A quiet lulled over the pair as Malachi's voice waned. For a moment, Tuwawi's face went slack while the cogs turned in her head, partially floored that he dared draw any parallel's between Adlartok and Arabella. To her, it seemed like he couldn't get it — the gravity of his decision — and his scrutiny, though he tried to break the riddle that was Tuwawi, simply made him appear traitorous.

Suddenly and savagely the queen lunged, fire tended anew. Her sinew coiled, stained maw parting as her paws slapped the ground, attempting to snatch Malachi's muzzle betwixt her parted jaw in a display of dominance.
I don't know how this will change what happens at the meeting, since this technically happens in the past... so... :D Here we go!

Adlartok had come to him at a time Tuwawi had been gone. There had been no sign of her return, and he had done what had seemed best. Whatever Tuwawi told him could not change his resolve that in moral he had done right, for Adlartok's life was as sacred as the queen's. But it had been Malachi's mistake to think the queen would take to him once she had returned - or rather, to not think of what she would do at all - and now the child's blood fell on his head. Malachi had not taken in the boy to replace her children, but the fire queen would have none of it.

Malachi could not read what ran through the ember's mind in the quiet that followed. For a passing second his breath caught in his throat and he met her with a cautious gaze. Yet that his words had broken through her stricken shell was a misguided wish, and all too soon the err in his ways came to full light as Tuwawi turned, fangs bared and body barreling toward him.

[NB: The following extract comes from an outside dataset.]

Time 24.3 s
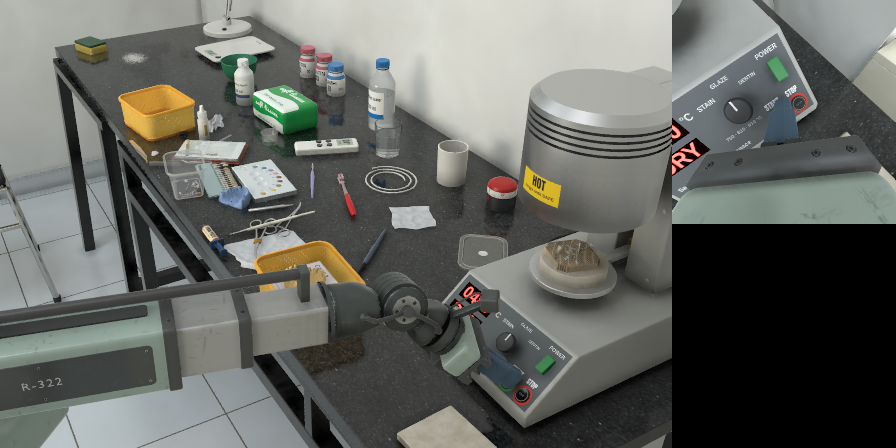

With a jerk he pulled his head from the range of her sharpened fangs, but a sting across his muzzle told of their intention. Blood dripped into his mouth and he stumbled, a beat passing in a daze before he recoiled and pushed toward her. He aimed at her the same blow, attempting to buckle her into submission despite the burning opposition of every muscle within. He did not want to hurt Tuwawi, but Adlartok's life was in his paws, and words had not worked. He had to fight for him.
Despite the violence welled in the ember's breast, and the betrayal she felt Malachi committed, Tuwawi had never meant to draw the young man's blood as she had Adlartok's; and so when ruby red glistened upon the bridge of his nose and its saline taste spattered on her palette, the matriarch faltered. With one move he jerked towards the stumbling queen and grasped her slim maw, pressing earthbound. A shock wave rippled through the firebrand, her face aghast and blank as his pointed fangs applied their pressure to secure his position over the untamed flame. For a moment she was still -- her mind slow to process how her hand had been so easily forced -- but soon a shrill growl hissed between her fangs as her head twisted and bucked to undo Malachi's hold. "Let go of me!" she shrieked indignantly as her hair stood on end, muscles tense in preparation to counter his challenge.